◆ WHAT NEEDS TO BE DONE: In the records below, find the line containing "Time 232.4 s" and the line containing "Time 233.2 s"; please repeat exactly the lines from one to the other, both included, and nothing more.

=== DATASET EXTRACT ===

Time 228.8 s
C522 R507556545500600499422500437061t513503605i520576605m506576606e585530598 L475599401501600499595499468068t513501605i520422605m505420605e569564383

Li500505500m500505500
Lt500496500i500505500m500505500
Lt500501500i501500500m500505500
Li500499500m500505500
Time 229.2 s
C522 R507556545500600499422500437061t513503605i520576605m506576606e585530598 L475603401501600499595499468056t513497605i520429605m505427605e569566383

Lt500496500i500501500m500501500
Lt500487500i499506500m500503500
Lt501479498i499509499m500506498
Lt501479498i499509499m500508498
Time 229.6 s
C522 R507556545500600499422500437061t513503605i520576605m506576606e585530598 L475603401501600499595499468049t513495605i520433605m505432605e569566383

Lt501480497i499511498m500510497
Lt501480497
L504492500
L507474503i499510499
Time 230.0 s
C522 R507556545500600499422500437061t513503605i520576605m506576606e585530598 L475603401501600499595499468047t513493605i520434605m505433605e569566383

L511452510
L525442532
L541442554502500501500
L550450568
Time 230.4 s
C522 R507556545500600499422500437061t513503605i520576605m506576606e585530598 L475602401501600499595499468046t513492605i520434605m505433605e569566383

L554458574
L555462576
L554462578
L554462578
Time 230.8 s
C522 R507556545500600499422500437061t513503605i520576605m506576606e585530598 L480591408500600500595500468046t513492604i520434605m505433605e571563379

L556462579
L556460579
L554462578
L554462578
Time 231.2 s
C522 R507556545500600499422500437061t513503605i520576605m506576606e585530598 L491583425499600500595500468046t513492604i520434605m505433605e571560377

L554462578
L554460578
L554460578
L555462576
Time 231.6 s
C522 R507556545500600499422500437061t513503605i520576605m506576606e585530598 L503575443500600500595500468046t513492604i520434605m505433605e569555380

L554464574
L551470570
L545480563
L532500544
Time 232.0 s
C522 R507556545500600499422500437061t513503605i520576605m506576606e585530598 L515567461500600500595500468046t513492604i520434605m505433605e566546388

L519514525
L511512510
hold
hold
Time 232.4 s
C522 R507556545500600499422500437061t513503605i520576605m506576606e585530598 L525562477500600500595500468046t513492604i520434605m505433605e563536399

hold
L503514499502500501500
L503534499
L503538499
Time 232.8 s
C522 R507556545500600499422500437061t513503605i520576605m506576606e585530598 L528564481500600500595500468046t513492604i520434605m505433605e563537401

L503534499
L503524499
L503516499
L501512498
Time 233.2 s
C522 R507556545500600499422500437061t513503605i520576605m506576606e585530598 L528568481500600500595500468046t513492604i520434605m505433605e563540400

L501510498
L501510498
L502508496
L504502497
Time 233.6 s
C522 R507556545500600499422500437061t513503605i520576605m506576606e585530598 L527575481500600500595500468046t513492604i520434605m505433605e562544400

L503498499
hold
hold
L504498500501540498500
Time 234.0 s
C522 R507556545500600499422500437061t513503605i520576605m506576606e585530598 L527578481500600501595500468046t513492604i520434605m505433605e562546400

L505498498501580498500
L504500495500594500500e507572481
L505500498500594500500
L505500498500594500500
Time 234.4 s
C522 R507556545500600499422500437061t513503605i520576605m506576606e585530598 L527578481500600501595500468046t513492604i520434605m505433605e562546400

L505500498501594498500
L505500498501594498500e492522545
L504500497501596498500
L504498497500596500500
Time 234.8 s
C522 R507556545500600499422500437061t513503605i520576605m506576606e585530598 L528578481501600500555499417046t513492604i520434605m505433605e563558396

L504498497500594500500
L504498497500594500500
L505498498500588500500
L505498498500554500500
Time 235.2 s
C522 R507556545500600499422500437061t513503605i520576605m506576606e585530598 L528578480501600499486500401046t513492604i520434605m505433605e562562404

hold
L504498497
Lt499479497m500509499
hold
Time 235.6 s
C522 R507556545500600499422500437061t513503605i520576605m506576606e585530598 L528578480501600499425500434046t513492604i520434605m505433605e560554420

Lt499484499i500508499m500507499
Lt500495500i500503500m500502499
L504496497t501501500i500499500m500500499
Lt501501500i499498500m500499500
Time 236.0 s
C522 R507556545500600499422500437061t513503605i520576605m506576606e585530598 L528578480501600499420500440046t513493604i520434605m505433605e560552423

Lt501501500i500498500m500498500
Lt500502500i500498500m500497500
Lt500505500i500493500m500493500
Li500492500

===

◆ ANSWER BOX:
Time 232.4 s
C522 R507556545500600499422500437061t513503605i520576605m506576606e585530598 L525562477500600500595500468046t513492604i520434605m505433605e563536399

hold
L503514499502500501500
L503534499
L503538499
Time 232.8 s
C522 R507556545500600499422500437061t513503605i520576605m506576606e585530598 L528564481500600500595500468046t513492604i520434605m505433605e563537401

L503534499
L503524499
L503516499
L501512498
Time 233.2 s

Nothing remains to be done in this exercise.